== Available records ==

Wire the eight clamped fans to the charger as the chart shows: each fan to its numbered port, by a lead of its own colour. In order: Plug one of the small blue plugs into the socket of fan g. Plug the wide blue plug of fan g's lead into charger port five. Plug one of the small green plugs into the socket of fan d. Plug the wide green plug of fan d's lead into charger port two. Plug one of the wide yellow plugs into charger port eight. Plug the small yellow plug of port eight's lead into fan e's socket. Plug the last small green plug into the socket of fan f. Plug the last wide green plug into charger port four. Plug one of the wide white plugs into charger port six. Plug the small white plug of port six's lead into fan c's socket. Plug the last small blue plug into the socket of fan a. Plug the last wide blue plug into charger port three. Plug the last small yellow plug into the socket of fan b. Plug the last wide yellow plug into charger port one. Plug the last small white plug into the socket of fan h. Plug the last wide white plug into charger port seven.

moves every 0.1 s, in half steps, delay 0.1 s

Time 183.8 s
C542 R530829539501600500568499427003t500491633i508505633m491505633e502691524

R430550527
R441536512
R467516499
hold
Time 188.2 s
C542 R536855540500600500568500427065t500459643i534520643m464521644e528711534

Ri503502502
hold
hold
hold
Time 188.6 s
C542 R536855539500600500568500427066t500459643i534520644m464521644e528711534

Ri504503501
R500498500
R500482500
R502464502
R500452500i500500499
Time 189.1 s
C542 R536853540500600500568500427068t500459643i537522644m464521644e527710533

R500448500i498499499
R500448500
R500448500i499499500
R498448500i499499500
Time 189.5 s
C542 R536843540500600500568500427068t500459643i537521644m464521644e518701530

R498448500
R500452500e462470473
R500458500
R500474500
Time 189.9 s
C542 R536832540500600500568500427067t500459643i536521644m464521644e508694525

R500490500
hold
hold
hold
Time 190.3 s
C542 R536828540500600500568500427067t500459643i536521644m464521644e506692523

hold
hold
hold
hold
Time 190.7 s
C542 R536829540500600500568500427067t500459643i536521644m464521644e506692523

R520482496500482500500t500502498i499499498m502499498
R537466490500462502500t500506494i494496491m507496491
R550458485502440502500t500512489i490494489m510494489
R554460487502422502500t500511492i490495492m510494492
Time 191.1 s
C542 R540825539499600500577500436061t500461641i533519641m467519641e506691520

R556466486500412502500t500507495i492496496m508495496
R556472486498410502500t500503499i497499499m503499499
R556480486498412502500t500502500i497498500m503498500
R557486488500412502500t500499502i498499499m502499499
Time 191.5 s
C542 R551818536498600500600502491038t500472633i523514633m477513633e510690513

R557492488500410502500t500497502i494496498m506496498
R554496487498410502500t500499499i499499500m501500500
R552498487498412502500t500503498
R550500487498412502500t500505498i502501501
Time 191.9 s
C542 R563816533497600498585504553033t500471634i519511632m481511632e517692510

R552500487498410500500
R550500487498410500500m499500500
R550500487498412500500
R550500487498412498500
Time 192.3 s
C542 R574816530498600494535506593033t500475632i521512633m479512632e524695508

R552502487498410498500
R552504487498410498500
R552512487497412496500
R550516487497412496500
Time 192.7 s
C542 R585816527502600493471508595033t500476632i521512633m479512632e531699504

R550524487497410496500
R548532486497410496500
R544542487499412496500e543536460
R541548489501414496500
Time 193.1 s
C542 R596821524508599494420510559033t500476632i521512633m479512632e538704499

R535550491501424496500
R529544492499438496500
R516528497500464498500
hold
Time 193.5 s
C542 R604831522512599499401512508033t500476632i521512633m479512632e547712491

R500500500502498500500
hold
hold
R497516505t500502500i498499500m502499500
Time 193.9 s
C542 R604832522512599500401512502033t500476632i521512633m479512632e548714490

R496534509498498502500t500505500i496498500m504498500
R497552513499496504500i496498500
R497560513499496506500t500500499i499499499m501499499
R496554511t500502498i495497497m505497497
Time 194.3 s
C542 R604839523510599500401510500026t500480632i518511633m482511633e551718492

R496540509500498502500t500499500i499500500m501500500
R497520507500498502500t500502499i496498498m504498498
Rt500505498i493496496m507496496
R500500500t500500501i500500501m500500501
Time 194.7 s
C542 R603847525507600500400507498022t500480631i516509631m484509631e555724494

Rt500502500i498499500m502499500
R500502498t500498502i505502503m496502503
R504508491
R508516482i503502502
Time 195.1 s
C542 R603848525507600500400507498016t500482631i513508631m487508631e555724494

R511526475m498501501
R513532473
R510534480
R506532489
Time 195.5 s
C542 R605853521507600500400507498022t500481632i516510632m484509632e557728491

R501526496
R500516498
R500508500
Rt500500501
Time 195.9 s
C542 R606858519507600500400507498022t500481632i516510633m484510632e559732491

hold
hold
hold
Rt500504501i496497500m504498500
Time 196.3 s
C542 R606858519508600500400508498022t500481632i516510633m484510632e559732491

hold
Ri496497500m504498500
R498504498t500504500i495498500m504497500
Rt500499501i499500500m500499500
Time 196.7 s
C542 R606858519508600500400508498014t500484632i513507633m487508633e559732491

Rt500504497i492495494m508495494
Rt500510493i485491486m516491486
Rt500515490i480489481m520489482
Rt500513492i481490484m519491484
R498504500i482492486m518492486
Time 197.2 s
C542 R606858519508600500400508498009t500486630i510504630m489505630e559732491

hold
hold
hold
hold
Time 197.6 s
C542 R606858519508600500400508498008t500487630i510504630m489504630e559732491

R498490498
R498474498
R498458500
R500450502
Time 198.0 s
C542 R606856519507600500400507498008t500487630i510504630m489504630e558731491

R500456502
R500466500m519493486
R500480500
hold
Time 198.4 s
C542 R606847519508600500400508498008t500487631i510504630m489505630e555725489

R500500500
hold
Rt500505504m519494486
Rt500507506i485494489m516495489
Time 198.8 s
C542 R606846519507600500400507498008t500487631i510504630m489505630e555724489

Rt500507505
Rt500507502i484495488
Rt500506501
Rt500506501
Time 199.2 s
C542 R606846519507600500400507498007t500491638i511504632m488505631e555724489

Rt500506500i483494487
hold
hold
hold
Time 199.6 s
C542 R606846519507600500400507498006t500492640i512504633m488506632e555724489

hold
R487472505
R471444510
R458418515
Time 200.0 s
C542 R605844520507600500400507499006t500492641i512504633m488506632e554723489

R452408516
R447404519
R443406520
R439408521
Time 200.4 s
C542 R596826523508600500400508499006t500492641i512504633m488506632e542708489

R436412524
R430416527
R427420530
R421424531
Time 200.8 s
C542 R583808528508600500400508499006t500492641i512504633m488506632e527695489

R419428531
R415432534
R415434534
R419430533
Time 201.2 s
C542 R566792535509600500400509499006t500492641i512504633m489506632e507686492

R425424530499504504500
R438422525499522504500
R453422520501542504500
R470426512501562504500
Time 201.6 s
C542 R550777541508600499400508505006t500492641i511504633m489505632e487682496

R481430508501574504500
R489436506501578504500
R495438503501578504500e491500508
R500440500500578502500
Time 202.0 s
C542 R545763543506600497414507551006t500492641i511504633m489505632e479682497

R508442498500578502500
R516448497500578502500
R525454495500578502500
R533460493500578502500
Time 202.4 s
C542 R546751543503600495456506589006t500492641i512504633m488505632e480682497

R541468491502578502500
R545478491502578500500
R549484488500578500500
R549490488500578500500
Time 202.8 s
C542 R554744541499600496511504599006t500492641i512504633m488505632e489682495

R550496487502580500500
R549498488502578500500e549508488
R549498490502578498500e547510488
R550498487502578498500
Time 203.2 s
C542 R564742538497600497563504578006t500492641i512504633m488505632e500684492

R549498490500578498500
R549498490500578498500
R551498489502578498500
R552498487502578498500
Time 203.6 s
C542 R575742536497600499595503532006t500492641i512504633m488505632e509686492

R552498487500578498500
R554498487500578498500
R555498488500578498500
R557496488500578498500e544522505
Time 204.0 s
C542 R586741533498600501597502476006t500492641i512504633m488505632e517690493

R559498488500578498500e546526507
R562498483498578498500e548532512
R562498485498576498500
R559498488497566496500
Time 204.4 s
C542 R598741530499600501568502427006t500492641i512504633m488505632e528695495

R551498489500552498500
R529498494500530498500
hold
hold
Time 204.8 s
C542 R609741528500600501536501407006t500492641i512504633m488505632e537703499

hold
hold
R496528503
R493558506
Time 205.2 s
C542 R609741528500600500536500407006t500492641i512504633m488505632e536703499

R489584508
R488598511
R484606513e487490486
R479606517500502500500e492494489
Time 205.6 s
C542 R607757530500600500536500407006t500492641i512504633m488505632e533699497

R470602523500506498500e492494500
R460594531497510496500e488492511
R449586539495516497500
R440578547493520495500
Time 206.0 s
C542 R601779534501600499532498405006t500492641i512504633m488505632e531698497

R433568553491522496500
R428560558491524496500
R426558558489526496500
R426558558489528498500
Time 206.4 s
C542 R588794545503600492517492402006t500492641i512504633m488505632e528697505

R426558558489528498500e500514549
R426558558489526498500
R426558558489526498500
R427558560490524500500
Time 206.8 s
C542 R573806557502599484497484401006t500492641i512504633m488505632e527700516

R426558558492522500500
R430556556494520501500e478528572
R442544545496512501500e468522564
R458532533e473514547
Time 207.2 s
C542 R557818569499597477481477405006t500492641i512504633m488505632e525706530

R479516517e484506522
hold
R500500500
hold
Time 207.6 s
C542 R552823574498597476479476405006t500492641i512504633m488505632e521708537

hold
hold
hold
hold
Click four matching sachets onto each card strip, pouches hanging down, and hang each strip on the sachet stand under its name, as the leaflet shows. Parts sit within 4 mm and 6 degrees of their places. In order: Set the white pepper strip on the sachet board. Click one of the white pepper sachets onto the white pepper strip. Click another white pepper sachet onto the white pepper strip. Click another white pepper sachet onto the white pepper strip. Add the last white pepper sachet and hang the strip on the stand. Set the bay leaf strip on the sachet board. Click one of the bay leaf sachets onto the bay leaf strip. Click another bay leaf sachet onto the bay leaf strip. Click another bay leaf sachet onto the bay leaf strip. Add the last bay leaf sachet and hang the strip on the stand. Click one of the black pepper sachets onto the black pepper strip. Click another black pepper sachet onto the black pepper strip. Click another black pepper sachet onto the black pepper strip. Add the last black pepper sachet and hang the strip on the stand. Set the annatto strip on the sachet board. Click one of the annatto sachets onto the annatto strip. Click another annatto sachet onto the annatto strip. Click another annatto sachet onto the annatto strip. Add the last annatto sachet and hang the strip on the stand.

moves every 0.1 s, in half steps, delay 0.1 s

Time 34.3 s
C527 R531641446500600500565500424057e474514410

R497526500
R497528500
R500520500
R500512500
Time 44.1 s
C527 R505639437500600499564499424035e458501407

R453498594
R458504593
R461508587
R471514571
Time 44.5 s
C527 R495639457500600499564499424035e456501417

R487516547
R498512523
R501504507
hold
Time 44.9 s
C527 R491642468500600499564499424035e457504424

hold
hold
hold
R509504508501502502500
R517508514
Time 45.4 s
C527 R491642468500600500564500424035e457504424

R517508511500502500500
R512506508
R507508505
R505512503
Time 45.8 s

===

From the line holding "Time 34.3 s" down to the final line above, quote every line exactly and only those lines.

Time 34.3 s
C527 R531641446500600500565500424057e474514410

R497526500
R497528500
R500520500
R500512500
Time 44.1 s
C527 R505639437500600499564499424035e458501407

R453498594
R458504593
R461508587
R471514571
Time 44.5 s
C527 R495639457500600499564499424035e456501417

R487516547
R498512523
R501504507
hold
Time 44.9 s
C527 R491642468500600499564499424035e457504424

hold
hold
hold
R509504508501502502500
R517508514
Time 45.4 s
C527 R491642468500600500564500424035e457504424

R517508511500502500500
R512506508
R507508505
R505512503
Time 45.8 s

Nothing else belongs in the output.